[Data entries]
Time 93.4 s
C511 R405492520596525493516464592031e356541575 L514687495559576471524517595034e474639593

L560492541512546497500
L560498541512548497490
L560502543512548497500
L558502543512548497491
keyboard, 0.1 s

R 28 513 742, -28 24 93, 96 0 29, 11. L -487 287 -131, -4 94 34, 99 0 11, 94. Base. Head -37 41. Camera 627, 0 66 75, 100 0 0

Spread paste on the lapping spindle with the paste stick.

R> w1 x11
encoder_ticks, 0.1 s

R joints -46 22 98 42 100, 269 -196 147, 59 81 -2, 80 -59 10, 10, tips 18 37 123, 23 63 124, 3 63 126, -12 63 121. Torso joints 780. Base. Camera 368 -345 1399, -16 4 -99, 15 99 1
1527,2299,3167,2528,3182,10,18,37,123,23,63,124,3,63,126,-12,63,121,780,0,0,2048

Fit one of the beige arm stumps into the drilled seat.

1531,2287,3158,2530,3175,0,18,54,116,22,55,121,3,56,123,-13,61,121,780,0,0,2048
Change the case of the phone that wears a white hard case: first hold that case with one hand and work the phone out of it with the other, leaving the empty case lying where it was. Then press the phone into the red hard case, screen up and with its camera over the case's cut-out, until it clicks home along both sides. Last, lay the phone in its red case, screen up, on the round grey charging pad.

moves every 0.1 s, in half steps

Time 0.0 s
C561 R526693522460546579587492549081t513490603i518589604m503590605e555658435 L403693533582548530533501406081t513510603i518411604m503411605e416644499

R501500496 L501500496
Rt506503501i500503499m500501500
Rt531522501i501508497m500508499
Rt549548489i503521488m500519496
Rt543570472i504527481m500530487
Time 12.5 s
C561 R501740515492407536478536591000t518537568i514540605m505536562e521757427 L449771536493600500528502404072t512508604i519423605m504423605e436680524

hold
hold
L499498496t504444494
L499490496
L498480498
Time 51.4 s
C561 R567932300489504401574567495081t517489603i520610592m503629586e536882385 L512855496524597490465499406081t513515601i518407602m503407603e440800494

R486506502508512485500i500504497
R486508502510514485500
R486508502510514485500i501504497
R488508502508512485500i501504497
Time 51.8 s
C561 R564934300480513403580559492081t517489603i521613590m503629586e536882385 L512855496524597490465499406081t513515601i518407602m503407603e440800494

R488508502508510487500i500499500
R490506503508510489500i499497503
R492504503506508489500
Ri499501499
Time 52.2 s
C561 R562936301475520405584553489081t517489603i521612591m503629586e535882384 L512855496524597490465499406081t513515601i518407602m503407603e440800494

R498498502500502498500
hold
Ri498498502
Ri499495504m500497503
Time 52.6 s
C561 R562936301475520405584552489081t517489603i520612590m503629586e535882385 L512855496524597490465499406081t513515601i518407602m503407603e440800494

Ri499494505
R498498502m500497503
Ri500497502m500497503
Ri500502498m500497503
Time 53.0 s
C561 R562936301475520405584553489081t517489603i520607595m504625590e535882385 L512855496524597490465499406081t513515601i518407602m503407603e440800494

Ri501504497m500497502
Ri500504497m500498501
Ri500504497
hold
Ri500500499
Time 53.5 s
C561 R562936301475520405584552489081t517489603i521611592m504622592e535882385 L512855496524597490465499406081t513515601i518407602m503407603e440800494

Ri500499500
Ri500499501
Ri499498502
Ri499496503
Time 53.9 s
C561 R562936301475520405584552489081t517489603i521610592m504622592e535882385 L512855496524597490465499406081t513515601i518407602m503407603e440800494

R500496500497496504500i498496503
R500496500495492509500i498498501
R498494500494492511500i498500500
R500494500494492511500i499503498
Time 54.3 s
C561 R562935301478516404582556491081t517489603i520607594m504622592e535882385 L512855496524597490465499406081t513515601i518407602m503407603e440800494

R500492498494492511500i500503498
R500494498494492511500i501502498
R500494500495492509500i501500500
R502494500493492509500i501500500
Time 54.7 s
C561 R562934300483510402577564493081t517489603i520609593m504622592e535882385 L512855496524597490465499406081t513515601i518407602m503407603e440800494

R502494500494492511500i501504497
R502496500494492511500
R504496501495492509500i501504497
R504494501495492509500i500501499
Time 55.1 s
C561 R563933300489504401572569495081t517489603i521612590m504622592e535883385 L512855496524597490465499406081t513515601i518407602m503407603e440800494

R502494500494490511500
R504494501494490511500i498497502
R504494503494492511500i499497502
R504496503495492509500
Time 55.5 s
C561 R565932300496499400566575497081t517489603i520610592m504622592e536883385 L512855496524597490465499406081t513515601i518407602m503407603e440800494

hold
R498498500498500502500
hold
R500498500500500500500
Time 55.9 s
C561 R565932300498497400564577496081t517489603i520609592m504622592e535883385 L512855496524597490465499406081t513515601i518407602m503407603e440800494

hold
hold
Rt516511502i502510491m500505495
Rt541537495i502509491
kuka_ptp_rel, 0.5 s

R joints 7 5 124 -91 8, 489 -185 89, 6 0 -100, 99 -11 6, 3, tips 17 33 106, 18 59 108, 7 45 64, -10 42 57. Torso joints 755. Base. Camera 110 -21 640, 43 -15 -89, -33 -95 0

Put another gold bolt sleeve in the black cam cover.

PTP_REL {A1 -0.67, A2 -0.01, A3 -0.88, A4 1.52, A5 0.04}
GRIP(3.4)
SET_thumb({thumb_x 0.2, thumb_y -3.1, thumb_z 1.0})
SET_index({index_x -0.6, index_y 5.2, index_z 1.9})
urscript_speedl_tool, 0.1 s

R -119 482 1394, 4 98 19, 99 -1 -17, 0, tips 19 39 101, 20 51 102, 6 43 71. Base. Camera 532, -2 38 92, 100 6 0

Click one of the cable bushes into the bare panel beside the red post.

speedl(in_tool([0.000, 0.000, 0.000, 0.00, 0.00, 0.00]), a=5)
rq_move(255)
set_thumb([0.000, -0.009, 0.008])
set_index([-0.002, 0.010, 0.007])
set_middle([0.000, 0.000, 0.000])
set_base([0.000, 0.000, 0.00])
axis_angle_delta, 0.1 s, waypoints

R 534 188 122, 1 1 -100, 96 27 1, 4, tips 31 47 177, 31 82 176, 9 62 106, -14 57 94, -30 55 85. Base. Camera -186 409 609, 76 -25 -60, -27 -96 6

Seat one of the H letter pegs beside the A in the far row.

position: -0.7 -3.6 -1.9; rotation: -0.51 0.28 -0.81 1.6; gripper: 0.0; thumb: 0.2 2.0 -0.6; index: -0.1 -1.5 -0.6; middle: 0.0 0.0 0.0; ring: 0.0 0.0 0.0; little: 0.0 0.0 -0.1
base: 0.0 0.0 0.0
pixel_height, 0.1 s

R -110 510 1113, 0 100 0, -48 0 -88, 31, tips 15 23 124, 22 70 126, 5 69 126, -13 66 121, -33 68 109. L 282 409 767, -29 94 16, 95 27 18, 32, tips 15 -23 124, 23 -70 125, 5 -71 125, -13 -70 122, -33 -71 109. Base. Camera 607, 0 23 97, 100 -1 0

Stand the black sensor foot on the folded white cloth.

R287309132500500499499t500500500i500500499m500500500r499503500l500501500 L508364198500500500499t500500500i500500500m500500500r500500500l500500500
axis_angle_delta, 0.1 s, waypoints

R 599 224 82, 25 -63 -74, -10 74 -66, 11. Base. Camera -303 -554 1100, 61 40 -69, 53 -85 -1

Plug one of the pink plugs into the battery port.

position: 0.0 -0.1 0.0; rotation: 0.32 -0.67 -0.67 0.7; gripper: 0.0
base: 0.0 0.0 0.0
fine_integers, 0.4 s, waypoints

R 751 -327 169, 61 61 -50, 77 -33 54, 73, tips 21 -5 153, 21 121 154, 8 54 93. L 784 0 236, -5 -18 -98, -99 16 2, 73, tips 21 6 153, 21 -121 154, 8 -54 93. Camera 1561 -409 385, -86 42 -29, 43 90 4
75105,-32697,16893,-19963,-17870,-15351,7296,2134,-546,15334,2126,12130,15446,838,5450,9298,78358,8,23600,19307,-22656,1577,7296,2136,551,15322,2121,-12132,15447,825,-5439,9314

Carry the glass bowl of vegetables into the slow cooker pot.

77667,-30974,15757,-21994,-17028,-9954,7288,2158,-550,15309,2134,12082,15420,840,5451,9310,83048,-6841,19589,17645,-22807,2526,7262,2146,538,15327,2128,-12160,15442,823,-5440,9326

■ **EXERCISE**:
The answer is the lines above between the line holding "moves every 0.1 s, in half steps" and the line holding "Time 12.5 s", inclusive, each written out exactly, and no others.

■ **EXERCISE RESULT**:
moves every 0.1 s, in half steps

Time 0.0 s
C561 R526693522460546579587492549081t513490603i518589604m503590605e555658435 L403693533582548530533501406081t513510603i518411604m503411605e416644499

R501500496 L501500496
Rt506503501i500503499m500501500
Rt531522501i501508497m500508499
Rt549548489i503521488m500519496
Rt543570472i504527481m500530487
Time 12.5 s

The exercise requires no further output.